Wednesday, February 22, 2017

The Hundred Thousand Kingdoms

When the universe was created there was only NyQuil. Then DayQuil. They both love each other but they are enemies. They have children called 'Enedryl, Zicam and my favorite, 'Tussin. This is close enough to the mythology in The Hundred Thousand Kingdoms.


The world worships DayQuil (I mean you have to go back to work sometime) but our hero is both scared of but secretly falls for NyQuil.  Duh, we all love NyQuil the best, even if that's reckless. He might be bad for us. When you love NyQuil you do crazy things like email your boss in Esperanza or buying three pounds of goji berries on the Internet.

I didn't really enjoy this book.  The mortals in this book are pretty despicable and then our hero Yiene...I just can't relate.  She makes decisions solely based on her id.  She has a "temper" and there is some really crappy sex scenes/romance with a "bad boy." (could be someone that tried to kill her 100 pages previously) but it's fine. Everything is fine. So exciting. Sigh. I guess it's a spoiler to tell you she has sex with NyQuil.....which everyone knows you are SUPPOSED to quit after seven days.

I think having a god for a boyfriend would be problematic. I mean, he probably still farts in his sleep and will make you drop what you are doing because he can't find his me-damn socks! Anyway, this book wasn't my thing. I have heard her more recent series is better but I'm too dubious to give her a second chance, there being a lot of fantasy out there to read and all.

Hey if you haven't guessed it I was sick when I read this. I did make this is amazing cocktail right before I got sick. Cognac French 75 (which I made with Brandy) 1 and 1/2 ounces cognac or brandy, 1/2 ounce simple syrup, 1/2 ounce fresh lemon juice.  Put these in a cocktail shaker with ice, shake and strain into a martini glass.  Top with champagne (I used prosecco).  Super yummy.

Monday, February 13, 2017

River of Doubt

I think it's safe to say that Theodore Roosevelt was our "toughest" President.  I don't mean his military or economic policies no, I mean the man got shot during a campaign speech and finished it bleeding through his shirt. No big deal. What the actual Eff.  Maniac.  He liked having wilderness adventures when he felt stressed. When he tried to run as a third party candidate in 1912 he lost.  So what to do...what to do....I know, go on a Amazon river adventure that was insanely dangerous. Good plan.

I'm good now on Amazon adventures. (I read The Lost City of Z about 5 years ago).  I have learned most everything in the Amazon can kill you and probably will.

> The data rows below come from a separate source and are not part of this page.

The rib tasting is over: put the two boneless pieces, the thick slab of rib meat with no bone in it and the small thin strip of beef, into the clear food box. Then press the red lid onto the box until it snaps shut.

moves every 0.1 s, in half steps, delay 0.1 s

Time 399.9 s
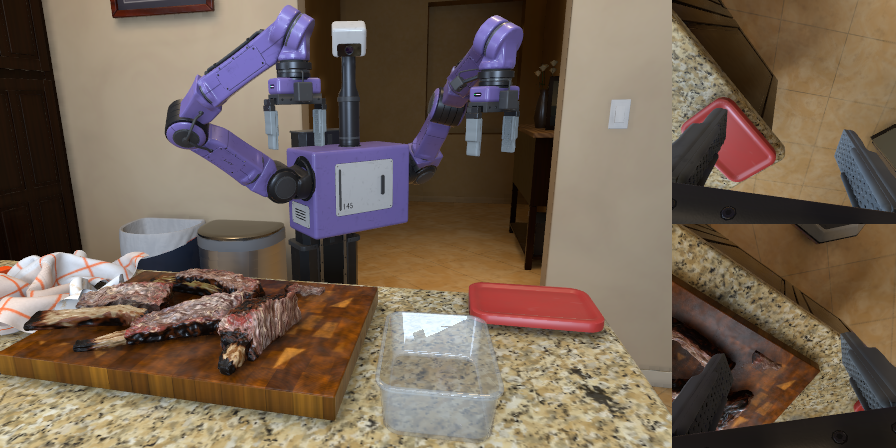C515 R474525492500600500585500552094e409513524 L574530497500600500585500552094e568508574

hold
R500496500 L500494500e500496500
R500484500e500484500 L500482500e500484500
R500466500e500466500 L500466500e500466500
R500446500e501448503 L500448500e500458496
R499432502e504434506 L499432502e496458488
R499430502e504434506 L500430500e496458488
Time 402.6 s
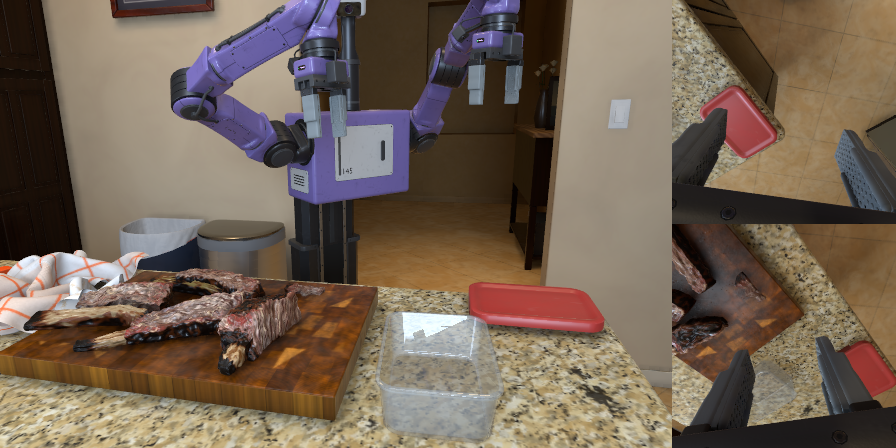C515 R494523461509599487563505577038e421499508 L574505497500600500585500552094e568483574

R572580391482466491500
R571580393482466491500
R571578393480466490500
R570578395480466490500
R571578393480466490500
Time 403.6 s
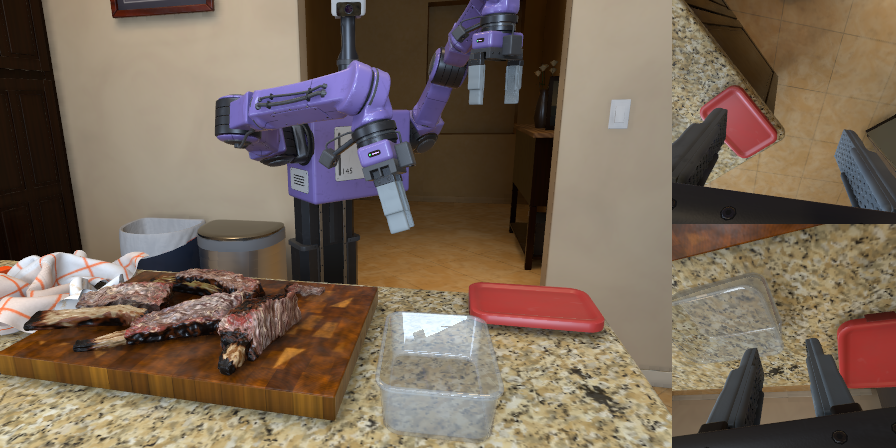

Parasites, bot-flies, piranhas, rotten feet, rapids, indigenous people who will kill you (but might not bother that day), alligators and snakes. Plus malaria and those crazy frogs.  It may be worse than Australia. Pretty much you're going to die.  It's still spooky there. Do you want dengue fever? No, well, it's too late you've got it now. The only thing that won't kill you are these cute little sloths.

By the way, Roosevelt's party would have eaten this little guy if they could see them. But in the wild sloths are covered with green algae which makes them camouflaged. Anyway, they had some scary adventures and people died.  River of Doubt is well researched and written, even if there are parts that a little slow.  At one point I had to tell myself to PADDLE PADDLE to get through to the next part.

Still, I can't see any of our ex-Presidents doing something like this adventure.  Even "nice-guy" Jimmy Carter: "I've looked at a lot of these monkeys with lust.  I've committed adultery in my heart many many times." George W Bush, "Mission Accomplished." Um, sir we haven't even left the Dallas Ft. Worth airport. No, they don't make um like Theodore Roosevelt anymore. (psst...I'm glad he wasn't my Dad though...maniac).

There was a couple of bottles of scotch on the trip which had to be rationed.  Why not read this book with a Smoking Pistol (seems appropriate) from Imbibe Magazine:  3/4 oz scotch, 3/4 oz. sweet vermouth, 1/2 oz. Rye, 1/4 ounce Armagnac,  a bar-spoon of Benedictine,  2 dashes of Peychaud's Bitters, 1 dash of Angostura bitters.  Put these ingredients in a mixing glass and stir until chilled. Twist a lemon peel over the top of the drink and discard.  Be glad you don't have malaria.